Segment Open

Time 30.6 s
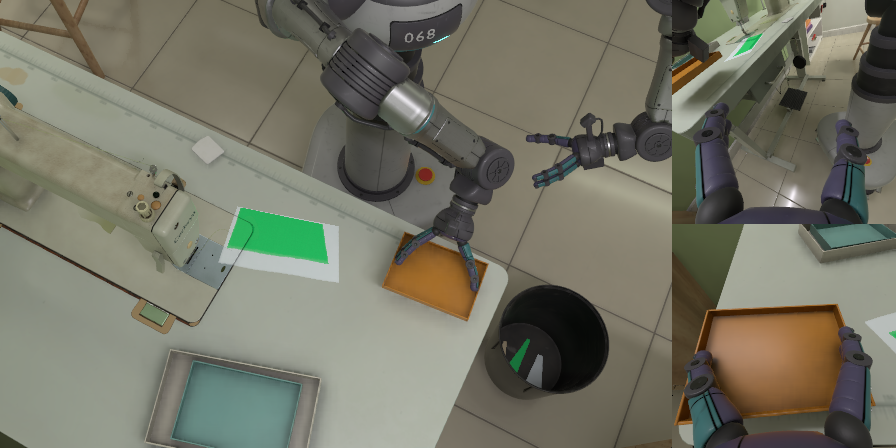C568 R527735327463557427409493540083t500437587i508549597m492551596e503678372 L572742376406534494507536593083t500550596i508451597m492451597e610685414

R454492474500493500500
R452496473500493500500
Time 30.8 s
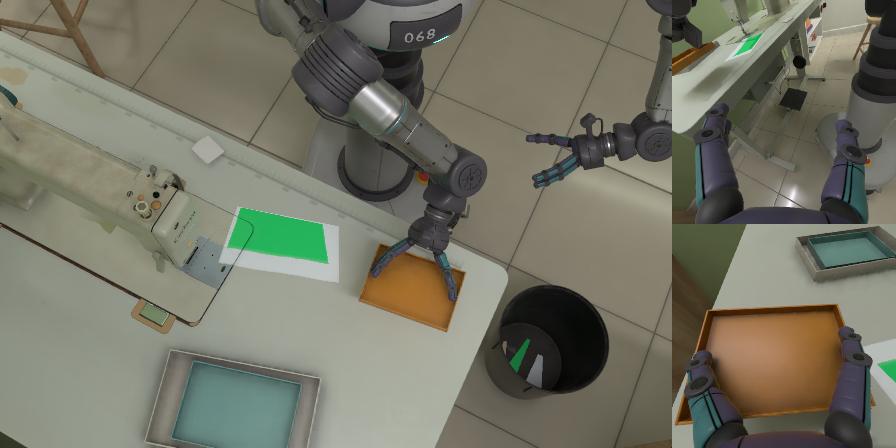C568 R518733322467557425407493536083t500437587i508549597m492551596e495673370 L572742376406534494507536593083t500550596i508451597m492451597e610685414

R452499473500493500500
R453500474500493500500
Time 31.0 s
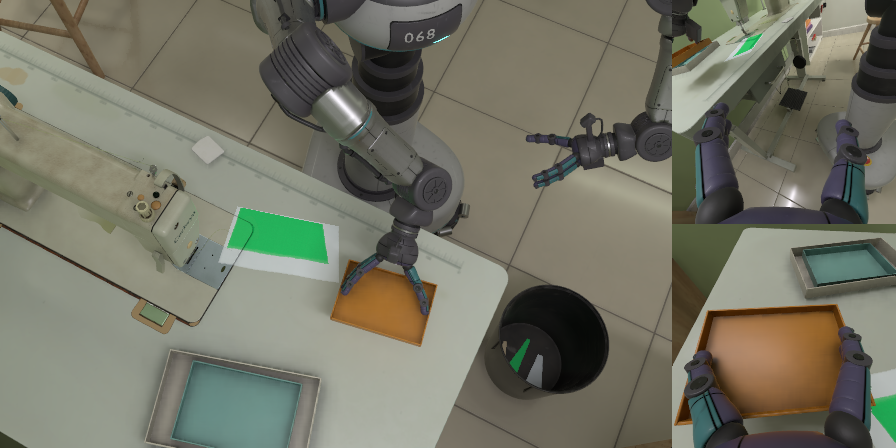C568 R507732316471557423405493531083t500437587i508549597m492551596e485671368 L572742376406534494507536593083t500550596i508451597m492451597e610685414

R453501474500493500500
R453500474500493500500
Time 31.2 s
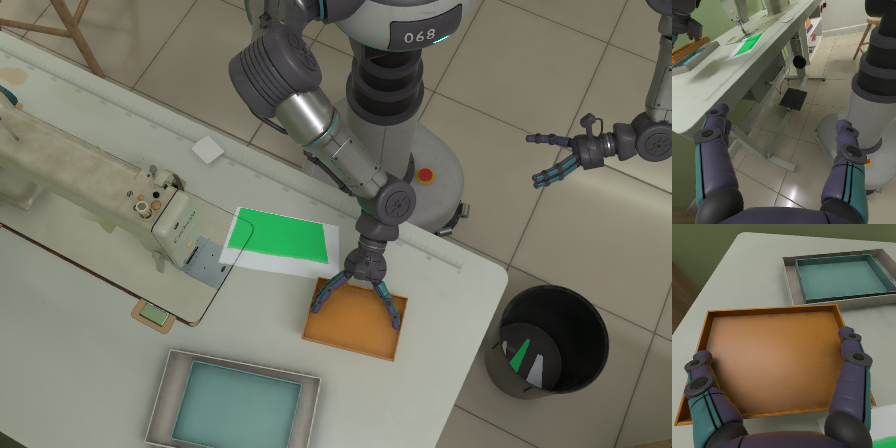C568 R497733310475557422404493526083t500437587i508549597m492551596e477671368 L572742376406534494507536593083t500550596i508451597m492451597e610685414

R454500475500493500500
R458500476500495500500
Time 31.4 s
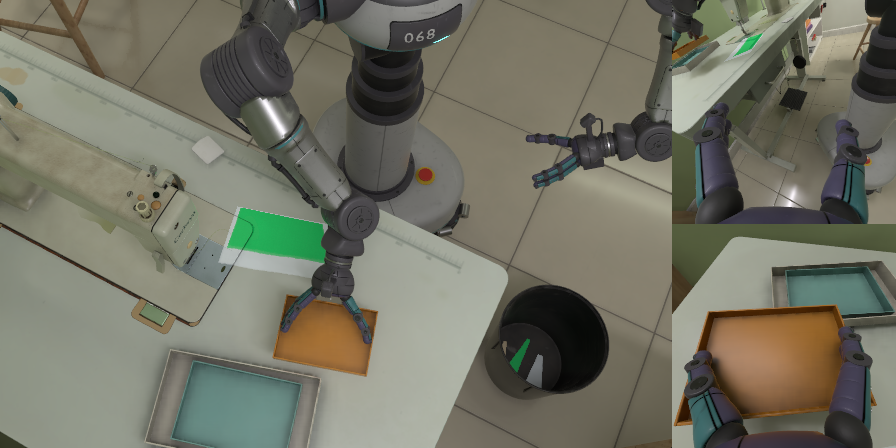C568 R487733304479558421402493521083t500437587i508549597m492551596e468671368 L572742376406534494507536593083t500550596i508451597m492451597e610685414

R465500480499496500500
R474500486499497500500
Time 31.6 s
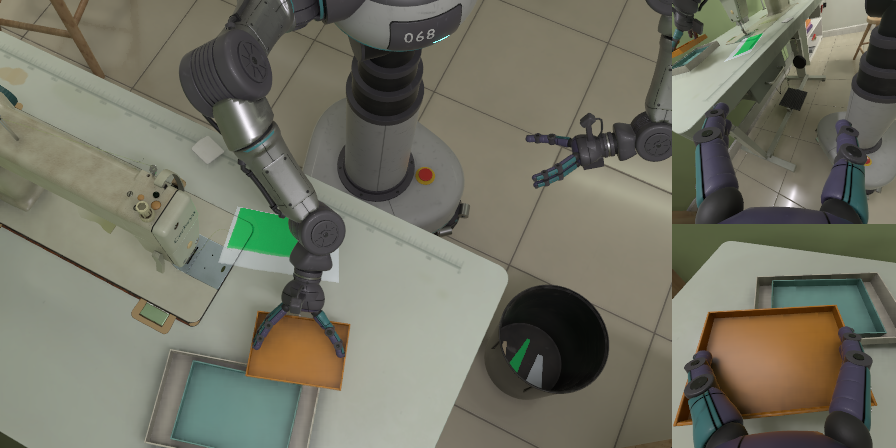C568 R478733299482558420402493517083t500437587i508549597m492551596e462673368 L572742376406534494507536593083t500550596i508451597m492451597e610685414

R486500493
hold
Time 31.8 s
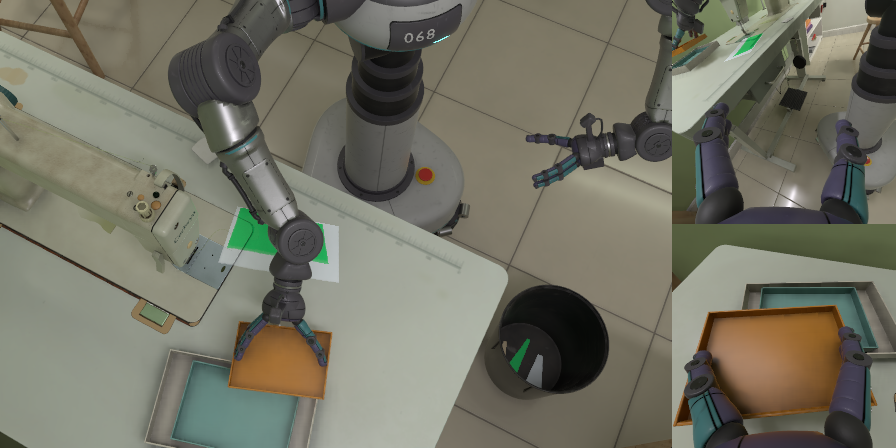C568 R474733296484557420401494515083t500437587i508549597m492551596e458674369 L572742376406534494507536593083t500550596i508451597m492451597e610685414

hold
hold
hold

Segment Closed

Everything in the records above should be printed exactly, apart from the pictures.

Time 30.6 s
C568 R527735327463557427409493540083t500437587i508549597m492551596e503678372 L572742376406534494507536593083t500550596i508451597m492451597e610685414

R454492474500493500500
R452496473500493500500
Time 30.8 s
C568 R518733322467557425407493536083t500437587i508549597m492551596e495673370 L572742376406534494507536593083t500550596i508451597m492451597e610685414

R452499473500493500500
R453500474500493500500
Time 31.0 s
C568 R507732316471557423405493531083t500437587i508549597m492551596e485671368 L572742376406534494507536593083t500550596i508451597m492451597e610685414

R453501474500493500500
R453500474500493500500
Time 31.2 s
C568 R497733310475557422404493526083t500437587i508549597m492551596e477671368 L572742376406534494507536593083t500550596i508451597m492451597e610685414

R454500475500493500500
R458500476500495500500
Time 31.4 s
C568 R487733304479558421402493521083t500437587i508549597m492551596e468671368 L572742376406534494507536593083t500550596i508451597m492451597e610685414

R465500480499496500500
R474500486499497500500
Time 31.6 s
C568 R478733299482558420402493517083t500437587i508549597m492551596e462673368 L572742376406534494507536593083t500550596i508451597m492451597e610685414

R486500493
hold
Time 31.8 s
C568 R474733296484557420401494515083t500437587i508549597m492551596e458674369 L572742376406534494507536593083t500550596i508451597m492451597e610685414

hold
hold
hold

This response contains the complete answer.